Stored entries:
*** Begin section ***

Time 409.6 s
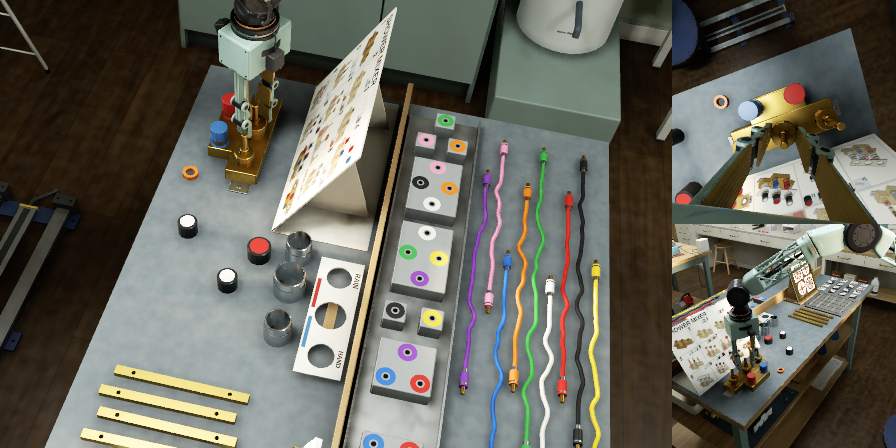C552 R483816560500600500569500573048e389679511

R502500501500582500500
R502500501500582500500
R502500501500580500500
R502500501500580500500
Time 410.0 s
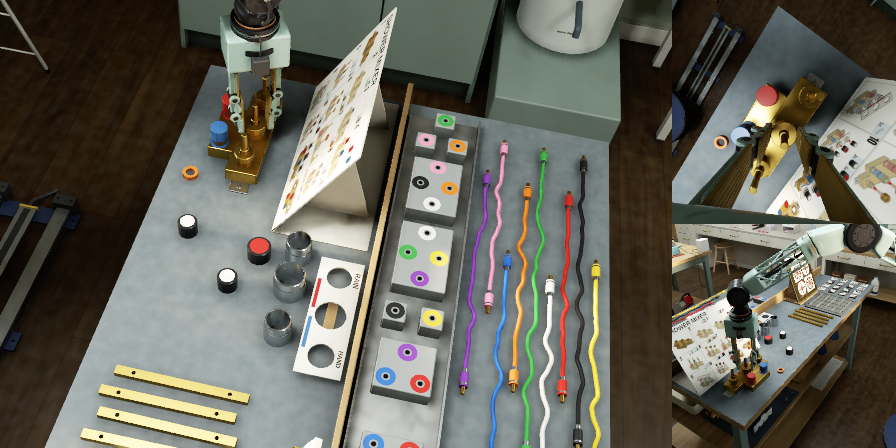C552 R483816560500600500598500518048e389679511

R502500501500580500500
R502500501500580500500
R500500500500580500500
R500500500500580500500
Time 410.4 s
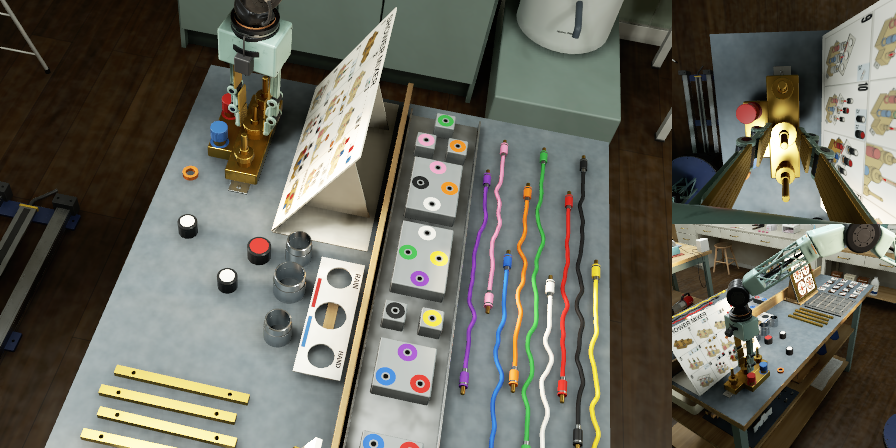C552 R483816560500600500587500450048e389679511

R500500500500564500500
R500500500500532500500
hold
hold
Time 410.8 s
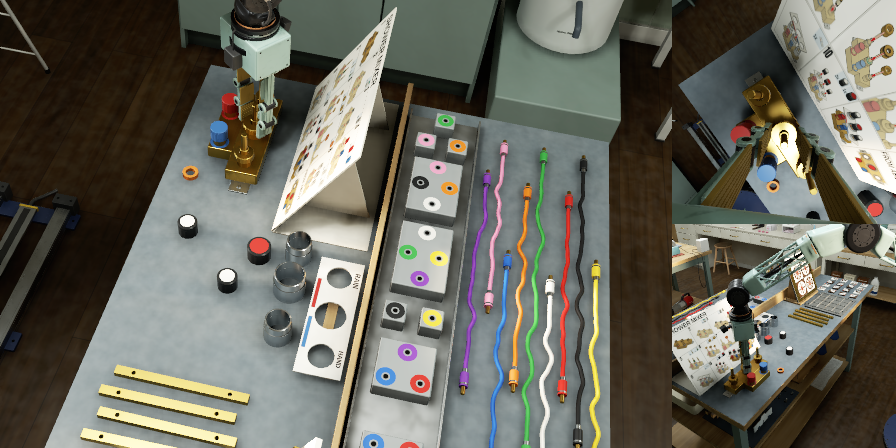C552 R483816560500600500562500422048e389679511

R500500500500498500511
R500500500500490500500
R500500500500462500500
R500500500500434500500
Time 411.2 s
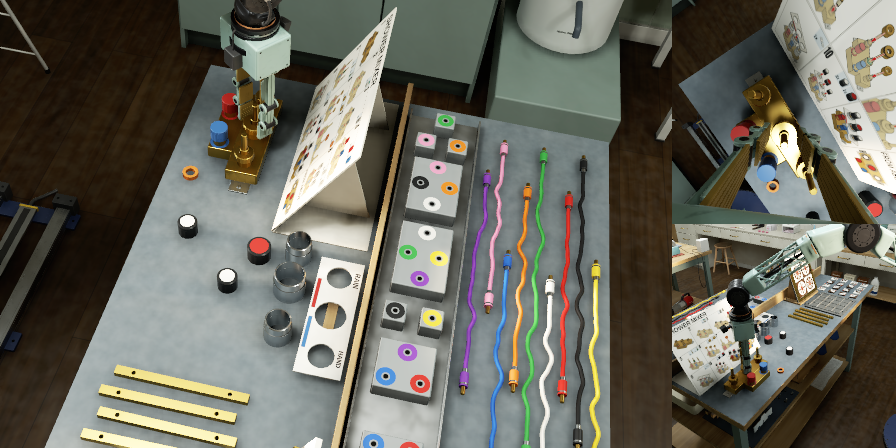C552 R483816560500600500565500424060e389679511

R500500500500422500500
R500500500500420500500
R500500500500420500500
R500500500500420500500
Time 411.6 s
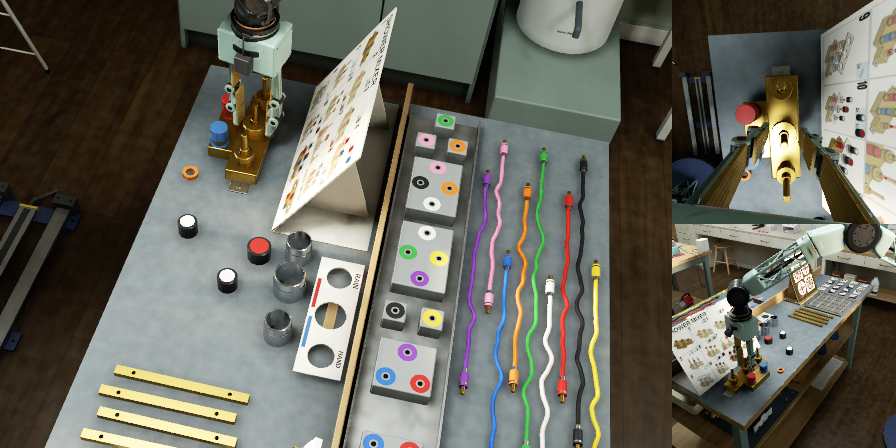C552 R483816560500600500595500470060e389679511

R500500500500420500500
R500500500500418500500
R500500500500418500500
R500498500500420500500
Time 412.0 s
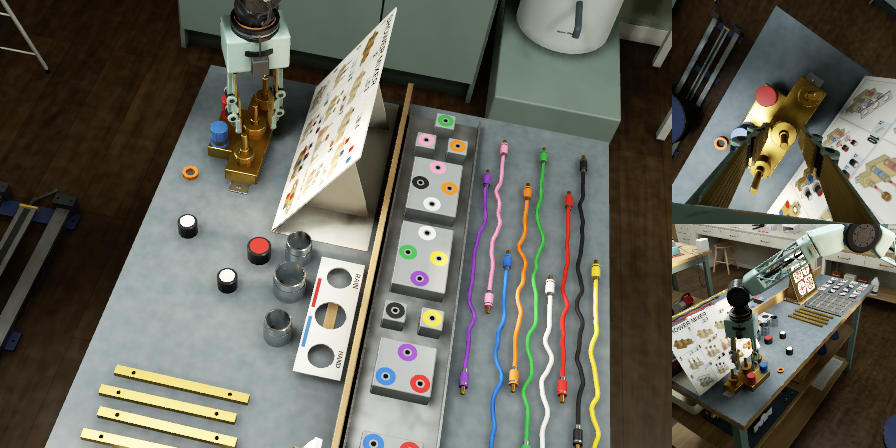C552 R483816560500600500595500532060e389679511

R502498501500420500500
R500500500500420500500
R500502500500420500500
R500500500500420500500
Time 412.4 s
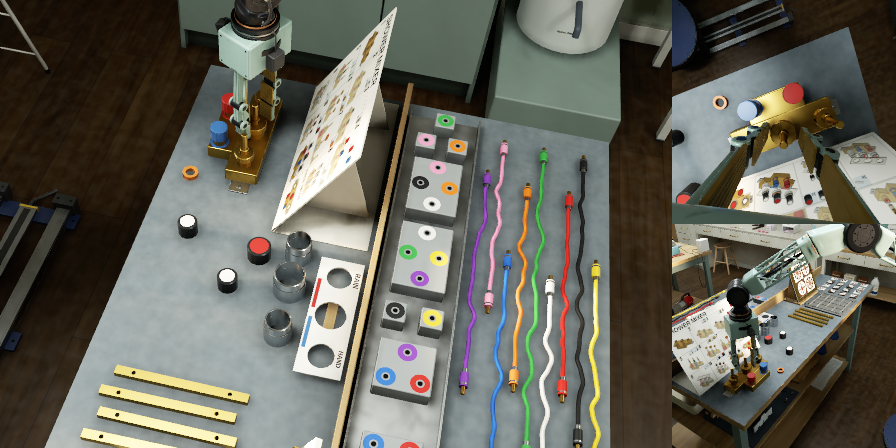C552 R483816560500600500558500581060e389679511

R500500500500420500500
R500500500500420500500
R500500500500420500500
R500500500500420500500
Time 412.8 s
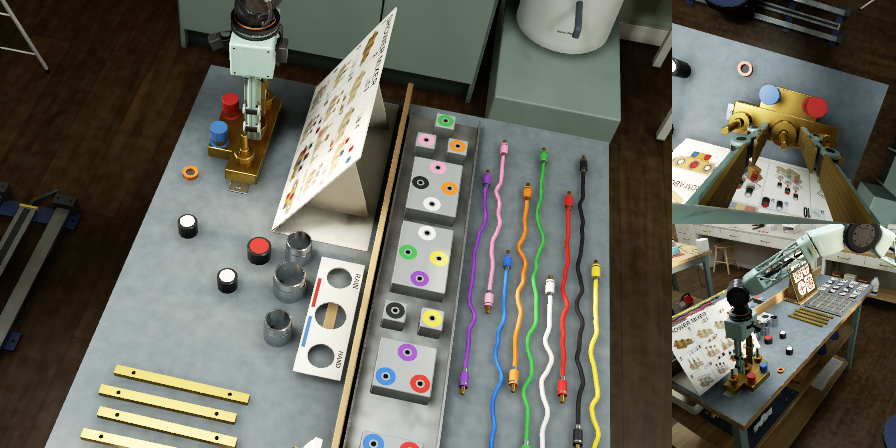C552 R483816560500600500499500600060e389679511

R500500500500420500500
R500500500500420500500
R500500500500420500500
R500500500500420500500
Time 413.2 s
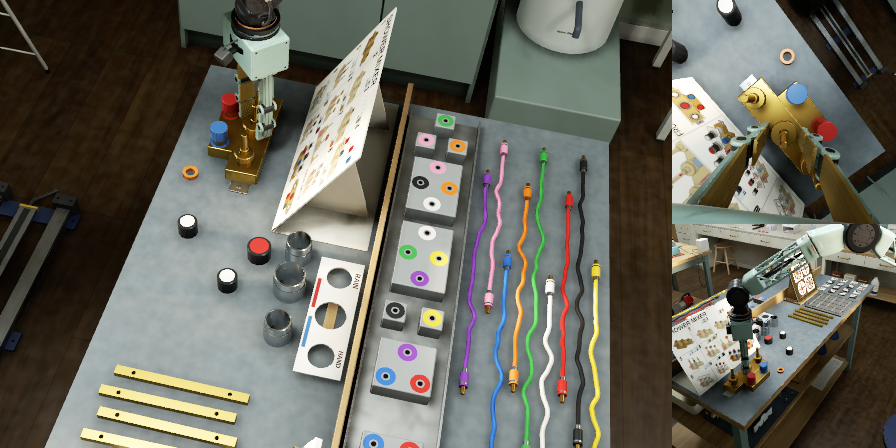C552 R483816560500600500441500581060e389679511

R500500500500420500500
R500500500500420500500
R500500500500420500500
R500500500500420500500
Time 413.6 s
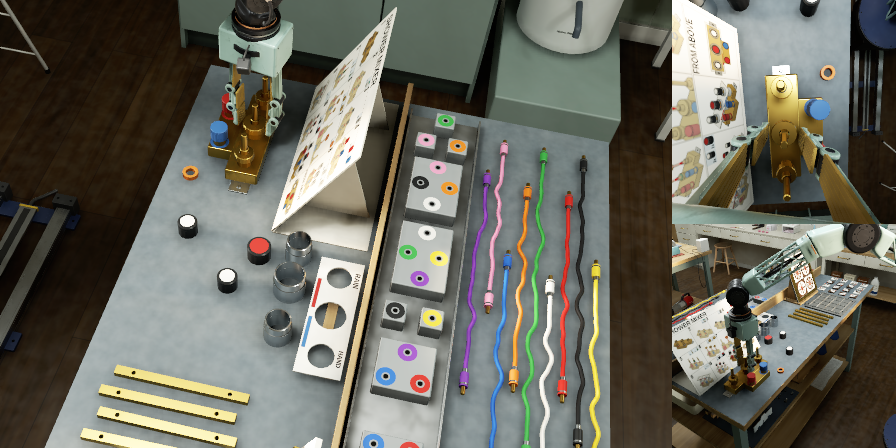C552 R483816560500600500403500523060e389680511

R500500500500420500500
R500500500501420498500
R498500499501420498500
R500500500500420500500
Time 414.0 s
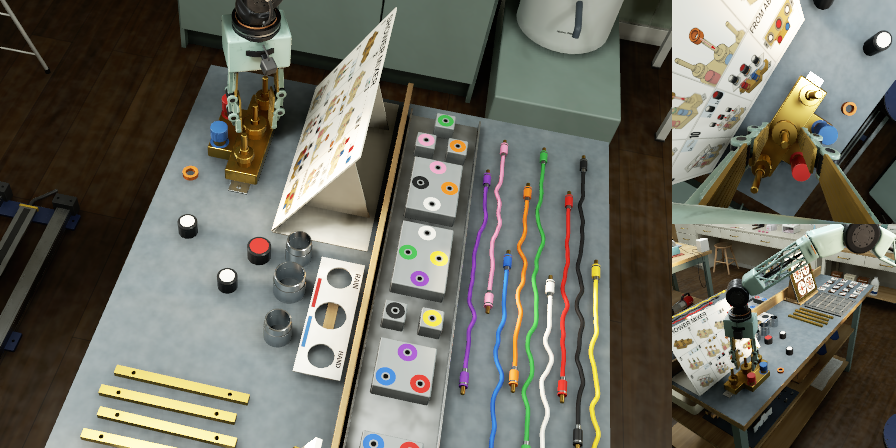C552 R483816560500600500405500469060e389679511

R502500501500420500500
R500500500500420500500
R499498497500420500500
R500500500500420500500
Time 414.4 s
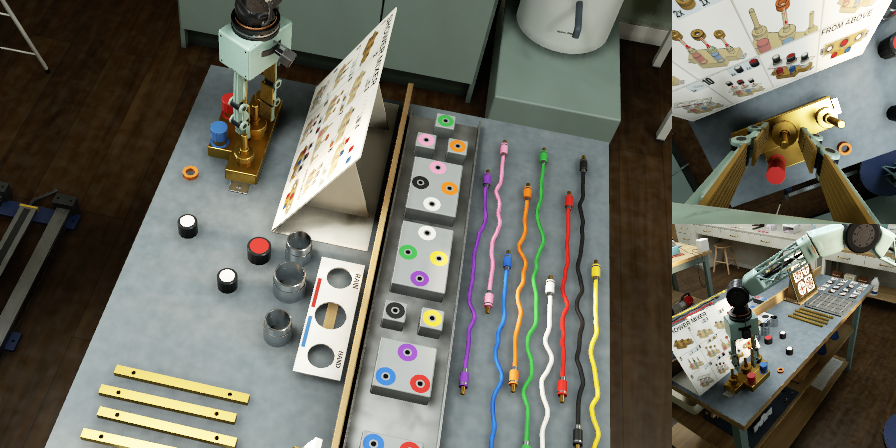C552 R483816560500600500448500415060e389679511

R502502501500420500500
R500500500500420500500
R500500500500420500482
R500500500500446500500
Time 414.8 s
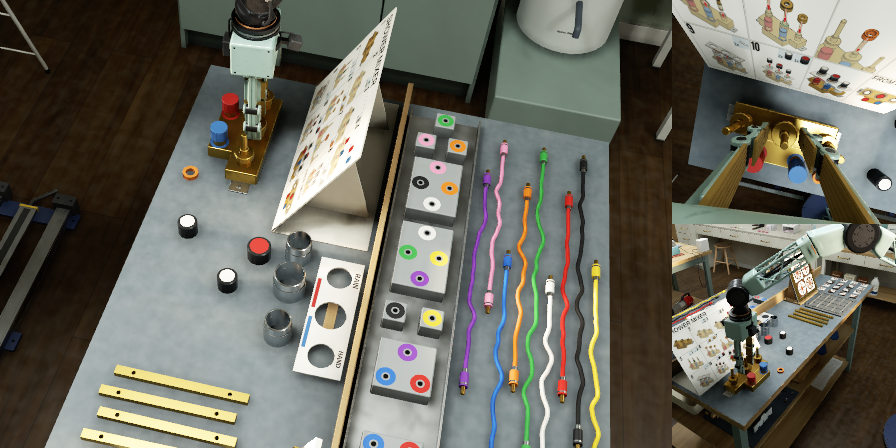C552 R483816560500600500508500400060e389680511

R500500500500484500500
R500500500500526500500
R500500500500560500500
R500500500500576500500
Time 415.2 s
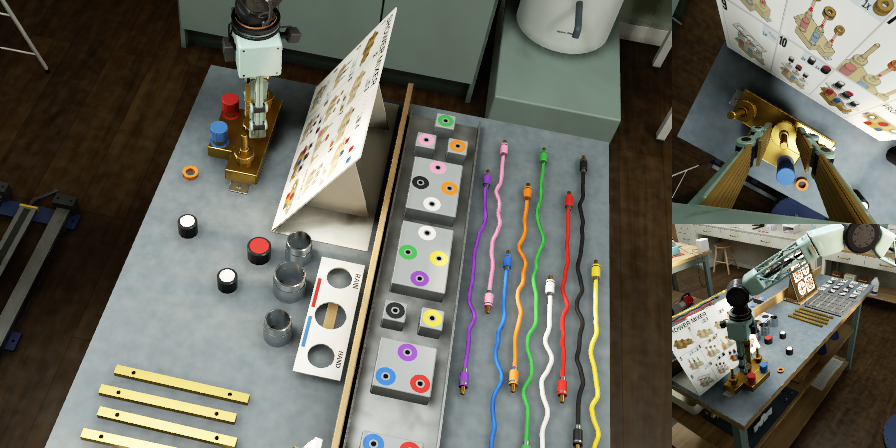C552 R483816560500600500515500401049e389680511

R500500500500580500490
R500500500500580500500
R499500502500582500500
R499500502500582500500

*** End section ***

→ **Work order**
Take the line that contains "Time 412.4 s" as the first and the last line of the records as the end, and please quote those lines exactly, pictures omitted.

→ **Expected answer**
Time 412.4 s
C552 R483816560500600500558500581060e389679511

R500500500500420500500
R500500500500420500500
R500500500500420500500
R500500500500420500500
Time 412.8 s
C552 R483816560500600500499500600060e389679511

R500500500500420500500
R500500500500420500500
R500500500500420500500
R500500500500420500500
Time 413.2 s
C552 R483816560500600500441500581060e389679511

R500500500500420500500
R500500500500420500500
R500500500500420500500
R500500500500420500500
Time 413.6 s
C552 R483816560500600500403500523060e389680511

R500500500500420500500
R500500500501420498500
R498500499501420498500
R500500500500420500500
Time 414.0 s
C552 R483816560500600500405500469060e389679511

R502500501500420500500
R500500500500420500500
R499498497500420500500
R500500500500420500500
Time 414.4 s
C552 R483816560500600500448500415060e389679511

R502502501500420500500
R500500500500420500500
R500500500500420500482
R500500500500446500500
Time 414.8 s
C552 R483816560500600500508500400060e389680511

R500500500500484500500
R500500500500526500500
R500500500500560500500
R500500500500576500500
Time 415.2 s
C552 R483816560500600500515500401049e389680511

R500500500500580500490
R500500500500580500500
R499500502500582500500
R499500502500582500500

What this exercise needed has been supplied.